でも、あえてヤマブキの行為を黙認しているのは、別に迷惑さえかけなければ、自由にさせてあげたいだけ。
それに、ヤマブキが神棚をウロウロしてくれるので、神棚にあまり埃が積もらない。
・・・だが、その分ヤマブキの体が埃まみれになってしまうのだが・・・
かつおがポチに、『新入りの子』の健やかな成長を手を合わせて祈っていると、いつの間にかヤマブキが神棚の上に乗っていた為、かつおはつい吹き出してしまう。
これではまるで、ヤマブキにお祈りを捧げている様に見えてしまうから。
そして部屋の隅には、必死に水を飲むネネとさくらの姿が。
ついさっきまで追いかけっこをしていたのか、2匹の息がだいぶ荒くなっている事に気づいたかかつお。新しく来た子の面倒も見つつ、先住猫の世話をしなければいけないのも、飼い主の仕事。かつおが2匹の側へ寄ると、2匹は彼の脚に擦り寄って来る。

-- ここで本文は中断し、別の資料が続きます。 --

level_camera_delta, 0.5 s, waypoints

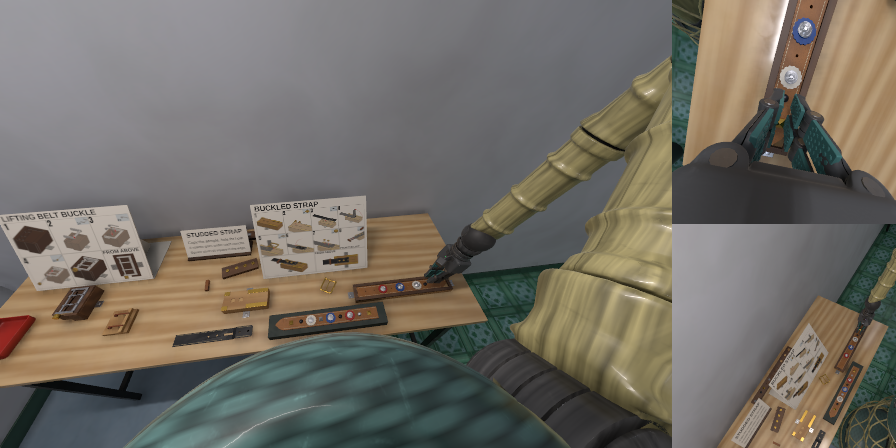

そしてさくらは、しゃがみ込んだ彼の膝の上へ、強引に飛び乗った。
「よしよい、あっちでゴロゴロしようなー!
・・・そういえばレイワは何処・・・?」
そう思い、周囲を見回すと、かつおがいつも編集作業をする時に使っている椅子の上で、頭をダランと垂らしながら、深い眠りについていた。
白目を剥いているその表情を、かつおは思わずスマホで撮影。
その写真をSNSにアップすると、いつの間にか『#可愛いホラー』という、独自のハッシュタグがつけられていた。